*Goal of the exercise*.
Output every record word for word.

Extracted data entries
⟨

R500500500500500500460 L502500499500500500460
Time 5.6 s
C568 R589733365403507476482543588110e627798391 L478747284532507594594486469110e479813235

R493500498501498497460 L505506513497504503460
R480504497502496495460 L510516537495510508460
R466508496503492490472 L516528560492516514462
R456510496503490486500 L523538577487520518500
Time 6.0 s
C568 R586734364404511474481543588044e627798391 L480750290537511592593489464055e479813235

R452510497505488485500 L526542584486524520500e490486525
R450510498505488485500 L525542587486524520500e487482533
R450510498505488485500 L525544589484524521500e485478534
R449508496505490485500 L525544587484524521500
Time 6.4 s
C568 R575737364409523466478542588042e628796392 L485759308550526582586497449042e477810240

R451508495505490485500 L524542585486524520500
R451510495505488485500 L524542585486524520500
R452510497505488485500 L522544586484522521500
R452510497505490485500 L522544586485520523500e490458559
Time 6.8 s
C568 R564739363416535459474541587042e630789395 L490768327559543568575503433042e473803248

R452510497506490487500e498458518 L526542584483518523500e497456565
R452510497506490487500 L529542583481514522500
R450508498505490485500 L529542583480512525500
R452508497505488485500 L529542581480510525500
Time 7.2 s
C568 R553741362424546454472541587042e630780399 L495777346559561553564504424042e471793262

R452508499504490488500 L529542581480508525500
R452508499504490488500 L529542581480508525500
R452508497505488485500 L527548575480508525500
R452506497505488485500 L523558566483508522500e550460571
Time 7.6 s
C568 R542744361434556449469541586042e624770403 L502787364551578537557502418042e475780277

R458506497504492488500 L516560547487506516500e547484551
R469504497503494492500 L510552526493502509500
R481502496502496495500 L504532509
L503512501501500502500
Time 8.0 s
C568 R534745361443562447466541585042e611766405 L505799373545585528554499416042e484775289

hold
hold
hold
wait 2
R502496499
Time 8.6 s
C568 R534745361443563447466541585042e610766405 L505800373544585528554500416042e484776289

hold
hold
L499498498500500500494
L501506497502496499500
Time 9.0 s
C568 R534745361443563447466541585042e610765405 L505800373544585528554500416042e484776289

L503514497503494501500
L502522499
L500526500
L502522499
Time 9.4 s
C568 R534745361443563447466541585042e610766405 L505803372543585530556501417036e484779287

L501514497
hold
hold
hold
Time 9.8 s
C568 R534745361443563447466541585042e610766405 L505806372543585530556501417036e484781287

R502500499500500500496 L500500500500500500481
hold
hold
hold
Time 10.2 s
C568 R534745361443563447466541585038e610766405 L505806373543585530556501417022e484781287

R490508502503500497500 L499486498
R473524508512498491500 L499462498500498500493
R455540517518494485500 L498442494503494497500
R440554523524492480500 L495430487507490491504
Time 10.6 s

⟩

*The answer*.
R500500500500500500460 L502500499500500500460
Time 5.6 s
C568 R589733365403507476482543588110e627798391 L478747284532507594594486469110e479813235

R493500498501498497460 L505506513497504503460
R480504497502496495460 L510516537495510508460
R466508496503492490472 L516528560492516514462
R456510496503490486500 L523538577487520518500
Time 6.0 s
C568 R586734364404511474481543588044e627798391 L480750290537511592593489464055e479813235

R452510497505488485500 L526542584486524520500e490486525
R450510498505488485500 L525542587486524520500e487482533
R450510498505488485500 L525544589484524521500e485478534
R449508496505490485500 L525544587484524521500
Time 6.4 s
C568 R575737364409523466478542588042e628796392 L485759308550526582586497449042e477810240

R451508495505490485500 L524542585486524520500
R451510495505488485500 L524542585486524520500
R452510497505488485500 L522544586484522521500
R452510497505490485500 L522544586485520523500e490458559
Time 6.8 s
C568 R564739363416535459474541587042e630789395 L490768327559543568575503433042e473803248

R452510497506490487500e498458518 L526542584483518523500e497456565
R452510497506490487500 L529542583481514522500
R450508498505490485500 L529542583480512525500
R452508497505488485500 L529542581480510525500
Time 7.2 s
C568 R553741362424546454472541587042e630780399 L495777346559561553564504424042e471793262

R452508499504490488500 L529542581480508525500
R452508499504490488500 L529542581480508525500
R452508497505488485500 L527548575480508525500
R452506497505488485500 L523558566483508522500e550460571
Time 7.6 s
C568 R542744361434556449469541586042e624770403 L502787364551578537557502418042e475780277

R458506497504492488500 L516560547487506516500e547484551
R469504497503494492500 L510552526493502509500
R481502496502496495500 L504532509
L503512501501500502500
Time 8.0 s
C568 R534745361443562447466541585042e611766405 L505799373545585528554499416042e484775289

hold
hold
hold
wait 2
R502496499
Time 8.6 s
C568 R534745361443563447466541585042e610766405 L505800373544585528554500416042e484776289

hold
hold
L499498498500500500494
L501506497502496499500
Time 9.0 s
C568 R534745361443563447466541585042e610765405 L505800373544585528554500416042e484776289

L503514497503494501500
L502522499
L500526500
L502522499
Time 9.4 s
C568 R534745361443563447466541585042e610766405 L505803372543585530556501417036e484779287

L501514497
hold
hold
hold
Time 9.8 s
C568 R534745361443563447466541585042e610766405 L505806372543585530556501417036e484781287

R502500499500500500496 L500500500500500500481
hold
hold
hold
Time 10.2 s
C568 R534745361443563447466541585038e610766405 L505806373543585530556501417022e484781287

R490508502503500497500 L499486498
R473524508512498491500 L499462498500498500493
R455540517518494485500 L498442494503494497500
R440554523524492480500 L495430487507490491504
Time 10.6 s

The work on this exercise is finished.